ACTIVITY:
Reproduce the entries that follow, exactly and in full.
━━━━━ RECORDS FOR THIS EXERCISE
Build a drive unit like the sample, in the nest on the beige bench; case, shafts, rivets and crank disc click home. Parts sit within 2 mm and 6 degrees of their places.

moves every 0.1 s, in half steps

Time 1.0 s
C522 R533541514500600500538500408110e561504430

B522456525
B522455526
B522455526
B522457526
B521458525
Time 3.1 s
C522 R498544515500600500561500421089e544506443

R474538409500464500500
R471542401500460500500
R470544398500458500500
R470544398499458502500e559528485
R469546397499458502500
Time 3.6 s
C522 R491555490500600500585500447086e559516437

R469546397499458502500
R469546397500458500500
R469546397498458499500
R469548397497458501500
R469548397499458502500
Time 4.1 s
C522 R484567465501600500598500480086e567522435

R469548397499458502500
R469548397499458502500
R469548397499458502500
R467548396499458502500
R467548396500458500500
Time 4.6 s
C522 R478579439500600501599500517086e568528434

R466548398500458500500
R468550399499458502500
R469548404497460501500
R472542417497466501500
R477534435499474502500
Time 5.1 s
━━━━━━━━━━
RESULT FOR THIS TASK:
Build a drive unit like the sample, in the nest on the beige bench; case, shafts, rivets and crank disc click home. Parts sit within 2 mm and 6 degrees of their places.

moves every 0.1 s, in half steps

Time 1.0 s
C522 R533541514500600500538500408110e561504430

B522456525
B522455526
B522455526
B522457526
B521458525
Time 3.1 s
C522 R498544515500600500561500421089e544506443

R474538409500464500500
R471542401500460500500
R470544398500458500500
R470544398499458502500e559528485
R469546397499458502500
Time 3.6 s
C522 R491555490500600500585500447086e559516437

R469546397499458502500
R469546397500458500500
R469546397498458499500
R469548397497458501500
R469548397499458502500
Time 4.1 s
C522 R484567465501600500598500480086e567522435

R469548397499458502500
R469548397499458502500
R469548397499458502500
R467548396499458502500
R467548396500458500500
Time 4.6 s
C522 R478579439500600501599500517086e568528434

R466548398500458500500
R468550399499458502500
R469548404497460501500
R472542417497466501500
R477534435499474502500
Time 5.1 s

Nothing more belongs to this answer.